April 24, 2024

Suicide rate rises steeply in US

Up 30% in 20 years

Two American celebrities committed suicide during the week: Kate Spade, a 55-year-old fashion designer, and Anthony Bourdain, a 61-year-old chef and TV host. Their deaths underscored dire news from the Centers for Disease Control about a steep increase in suicides in the US over the past two decades.

Nearly 45,000 lives were lost to suicide in 2016 – a 30% rise in half of states since 1999. Rates increased significantly among males in 34 states and females in 43 states. Men accounted for three-quarters of the deaths. The figures were highest among non-Hispanic whites and among those aged 45 to 65 years old.

Suicide is now the tenth leading cause of death for Americans. Suicide, Alzheimer’s disease and overdoses are the only causes of death which are increasing. Among people aged 15 to 34, suicide is the second leading cause of death.

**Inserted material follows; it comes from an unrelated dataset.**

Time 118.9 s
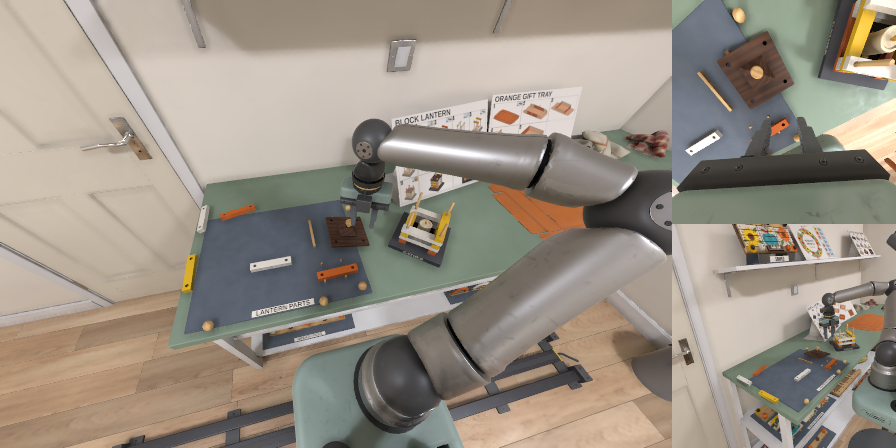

CDC researchers did not single out one issue responsible for the rise. A number of factors are involved. Suicide is often attributed to mental health problems but many who die in this way did not have a diagnosed condition. However, “the reason most suicide decedents don’t have a known mental disorder is that they were never diagnosed, not that they didn’t have one,” said Dr David Brent, a psychiatrist at the University of Pittsburgh, told the New York Times.

There are other factors as well: relationship setbacks, substance use, poor physical health, and job, money, legal, or housing stress.

Firearms were the leading method, accounting for about half of suicides. The rates varied widely from state to state: 6.9 per 100,000 residents a year in the District of Columbia to 29.2 per 100,000 in Montana.

The statistics are puzzling. According to the Times:

Suicide rates have waxed and waned over the country’s history and tend to reach highs in hard times. In 1932, during the Great Depression, the rate was 22 per 100,000, among the highest in modern history. The rate in the new C.D.C. data was 15.4 per 100,000. The past three decades have presented a morbid puzzle. Rates have risen steadily in most age and ethnic groups, even as rates of psychiatric treatment and diagnosis have also greatly increased.

“At what point is it a crisis?” Nadine Kaslow, a past president of the American Psychological Association, asked the Washington Post. “Suicide is a public health crisis when you look at the numbers, and they keep going up. It’s up everywhere. And we know that the rates are actually higher than what’s reported. But homicides still get more attention.”